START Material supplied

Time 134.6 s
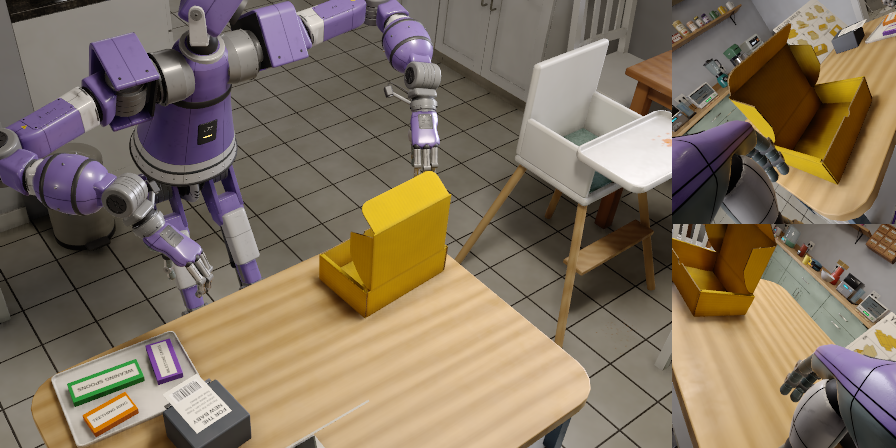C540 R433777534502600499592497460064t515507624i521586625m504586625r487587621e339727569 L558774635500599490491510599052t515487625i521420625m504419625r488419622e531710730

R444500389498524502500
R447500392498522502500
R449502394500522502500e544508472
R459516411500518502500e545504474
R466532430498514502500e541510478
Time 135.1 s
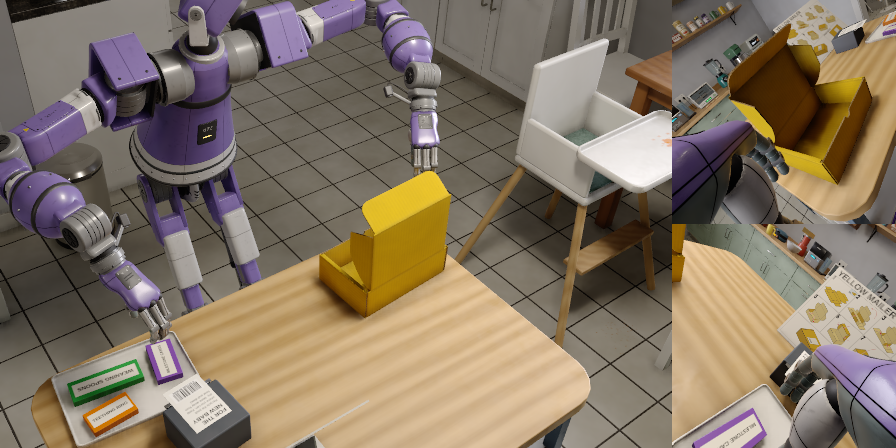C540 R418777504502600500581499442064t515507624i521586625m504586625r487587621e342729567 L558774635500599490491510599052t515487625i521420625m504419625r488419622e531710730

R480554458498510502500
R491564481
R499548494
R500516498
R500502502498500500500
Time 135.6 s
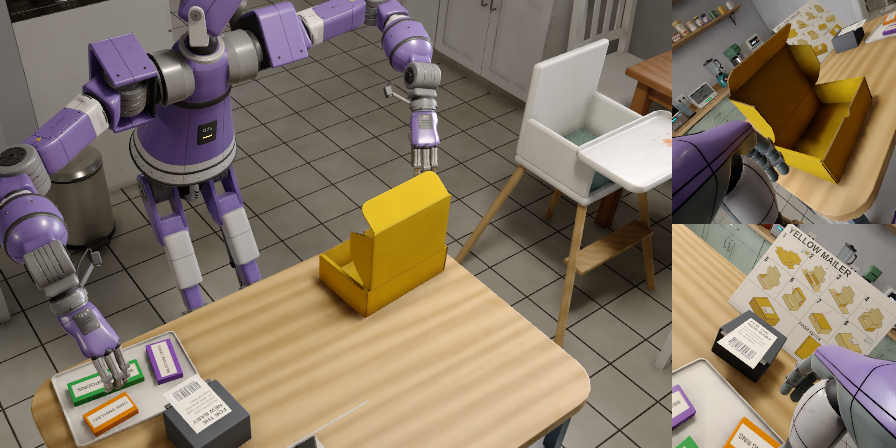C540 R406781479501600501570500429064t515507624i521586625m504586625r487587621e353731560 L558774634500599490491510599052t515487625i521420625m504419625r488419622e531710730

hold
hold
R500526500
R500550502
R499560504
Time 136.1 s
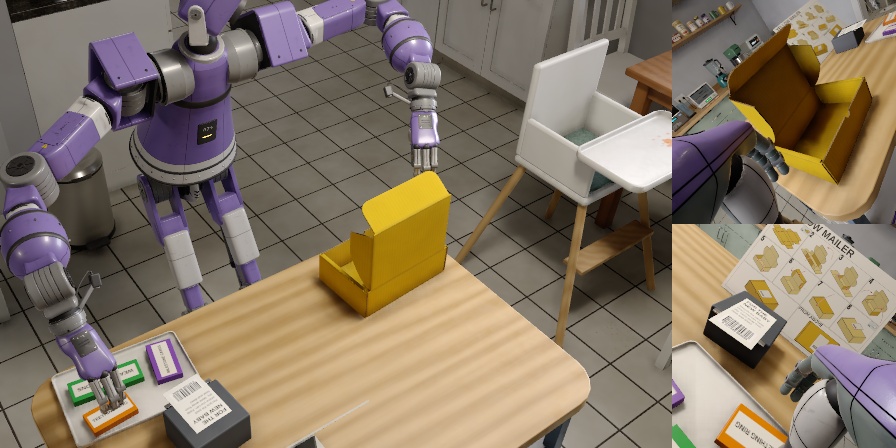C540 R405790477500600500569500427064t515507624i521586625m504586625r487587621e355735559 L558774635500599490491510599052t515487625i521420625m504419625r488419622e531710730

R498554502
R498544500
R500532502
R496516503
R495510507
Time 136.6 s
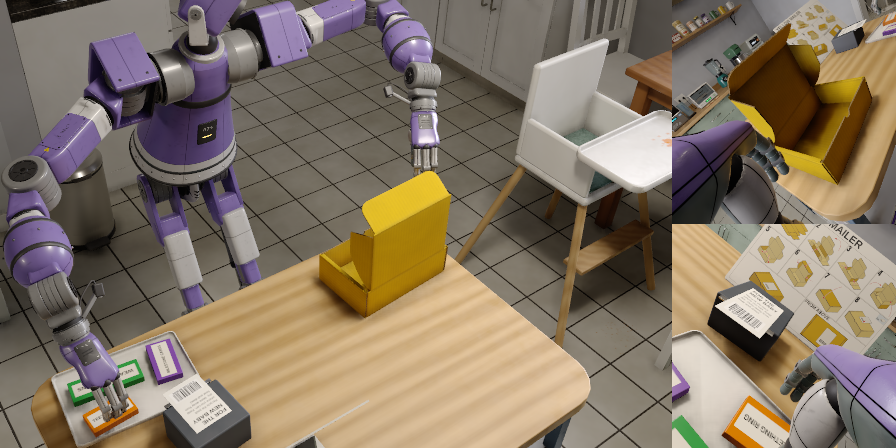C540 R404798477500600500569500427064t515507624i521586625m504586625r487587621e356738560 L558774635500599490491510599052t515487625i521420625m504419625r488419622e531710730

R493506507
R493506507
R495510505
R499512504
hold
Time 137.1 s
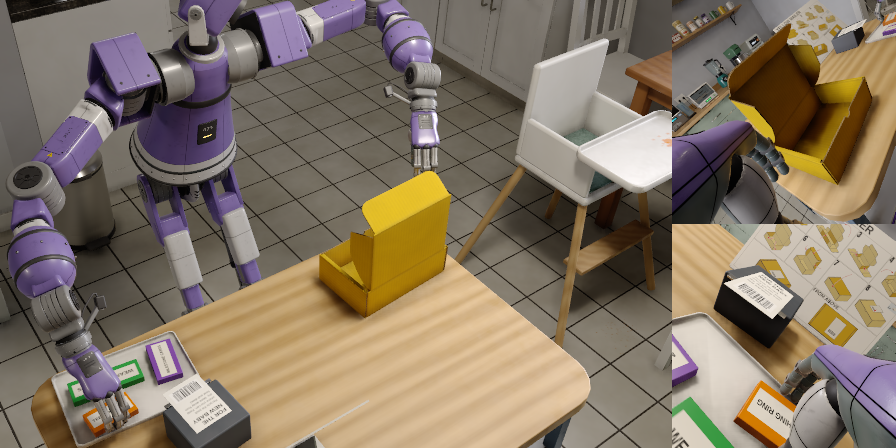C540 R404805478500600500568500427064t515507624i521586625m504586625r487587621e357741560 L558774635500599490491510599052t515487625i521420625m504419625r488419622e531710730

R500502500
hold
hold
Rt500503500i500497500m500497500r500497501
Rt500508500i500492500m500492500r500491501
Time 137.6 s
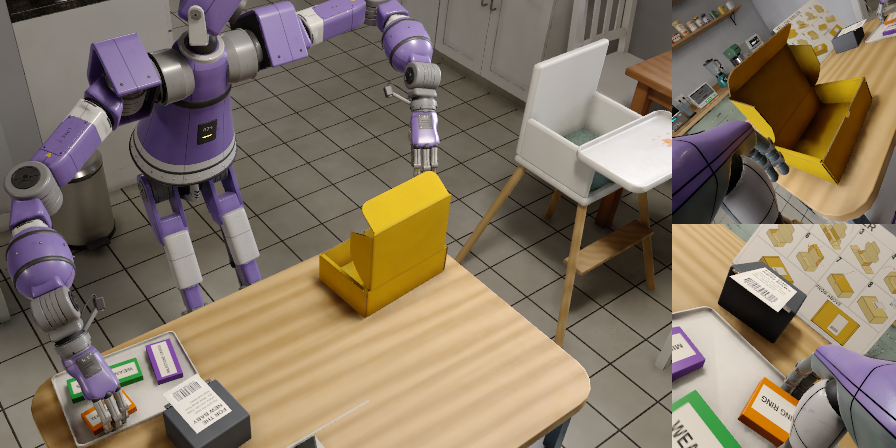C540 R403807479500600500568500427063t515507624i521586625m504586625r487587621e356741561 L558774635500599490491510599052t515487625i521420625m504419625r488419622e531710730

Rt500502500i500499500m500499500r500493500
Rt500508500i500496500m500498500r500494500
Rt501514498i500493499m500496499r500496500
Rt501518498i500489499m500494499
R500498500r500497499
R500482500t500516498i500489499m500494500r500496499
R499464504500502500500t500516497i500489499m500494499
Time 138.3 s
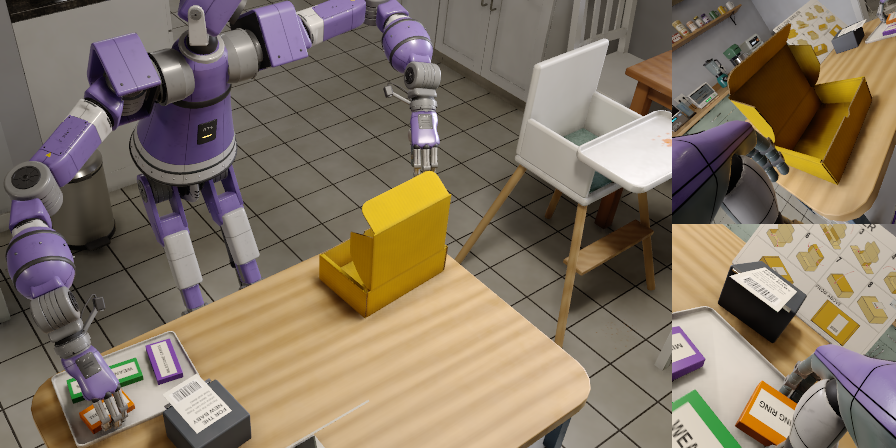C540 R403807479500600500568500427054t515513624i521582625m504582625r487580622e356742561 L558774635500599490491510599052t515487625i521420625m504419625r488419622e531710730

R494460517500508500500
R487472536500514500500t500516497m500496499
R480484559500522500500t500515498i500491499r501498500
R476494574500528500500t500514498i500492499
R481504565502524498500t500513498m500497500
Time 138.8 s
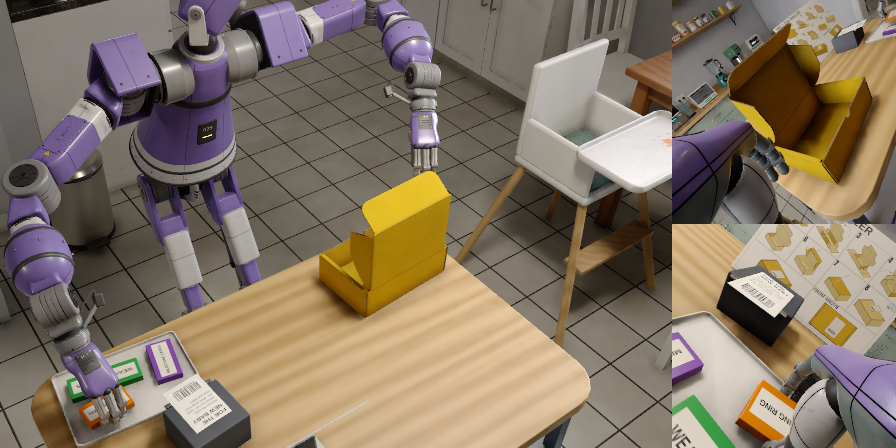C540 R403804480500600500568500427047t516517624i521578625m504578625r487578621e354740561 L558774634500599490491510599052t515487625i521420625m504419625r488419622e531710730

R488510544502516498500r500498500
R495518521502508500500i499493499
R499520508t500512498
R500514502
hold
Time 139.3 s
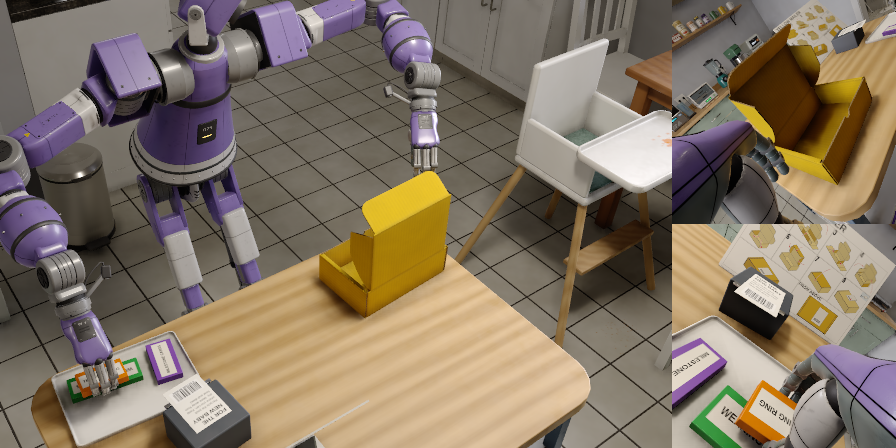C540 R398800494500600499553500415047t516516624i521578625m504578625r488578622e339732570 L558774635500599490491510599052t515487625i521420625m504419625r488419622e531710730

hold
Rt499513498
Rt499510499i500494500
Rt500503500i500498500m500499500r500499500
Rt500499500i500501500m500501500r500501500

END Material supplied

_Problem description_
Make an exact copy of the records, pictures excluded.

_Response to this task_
Time 134.6 s
C540 R433777534502600499592497460064t515507624i521586625m504586625r487587621e339727569 L558774635500599490491510599052t515487625i521420625m504419625r488419622e531710730

R444500389498524502500
R447500392498522502500
R449502394500522502500e544508472
R459516411500518502500e545504474
R466532430498514502500e541510478
Time 135.1 s
C540 R418777504502600500581499442064t515507624i521586625m504586625r487587621e342729567 L558774635500599490491510599052t515487625i521420625m504419625r488419622e531710730

R480554458498510502500
R491564481
R499548494
R500516498
R500502502498500500500
Time 135.6 s
C540 R406781479501600501570500429064t515507624i521586625m504586625r487587621e353731560 L558774634500599490491510599052t515487625i521420625m504419625r488419622e531710730

hold
hold
R500526500
R500550502
R499560504
Time 136.1 s
C540 R405790477500600500569500427064t515507624i521586625m504586625r487587621e355735559 L558774635500599490491510599052t515487625i521420625m504419625r488419622e531710730

R498554502
R498544500
R500532502
R496516503
R495510507
Time 136.6 s
C540 R404798477500600500569500427064t515507624i521586625m504586625r487587621e356738560 L558774635500599490491510599052t515487625i521420625m504419625r488419622e531710730

R493506507
R493506507
R495510505
R499512504
hold
Time 137.1 s
C540 R404805478500600500568500427064t515507624i521586625m504586625r487587621e357741560 L558774635500599490491510599052t515487625i521420625m504419625r488419622e531710730

R500502500
hold
hold
Rt500503500i500497500m500497500r500497501
Rt500508500i500492500m500492500r500491501
Time 137.6 s
C540 R403807479500600500568500427063t515507624i521586625m504586625r487587621e356741561 L558774635500599490491510599052t515487625i521420625m504419625r488419622e531710730

Rt500502500i500499500m500499500r500493500
Rt500508500i500496500m500498500r500494500
Rt501514498i500493499m500496499r500496500
Rt501518498i500489499m500494499
R500498500r500497499
R500482500t500516498i500489499m500494500r500496499
R499464504500502500500t500516497i500489499m500494499
Time 138.3 s
C540 R403807479500600500568500427054t515513624i521582625m504582625r487580622e356742561 L558774635500599490491510599052t515487625i521420625m504419625r488419622e531710730

R494460517500508500500
R487472536500514500500t500516497m500496499
R480484559500522500500t500515498i500491499r501498500
R476494574500528500500t500514498i500492499
R481504565502524498500t500513498m500497500
Time 138.8 s
C540 R403804480500600500568500427047t516517624i521578625m504578625r487578621e354740561 L558774634500599490491510599052t515487625i521420625m504419625r488419622e531710730

R488510544502516498500r500498500
R495518521502508500500i499493499
R499520508t500512498
R500514502
hold
Time 139.3 s
C540 R398800494500600499553500415047t516516624i521578625m504578625r488578622e339732570 L558774635500599490491510599052t515487625i521420625m504419625r488419622e531710730

hold
Rt499513498
Rt499510499i500494500
Rt500503500i500498500m500499500r500499500
Rt500499500i500501500m500501500r500501500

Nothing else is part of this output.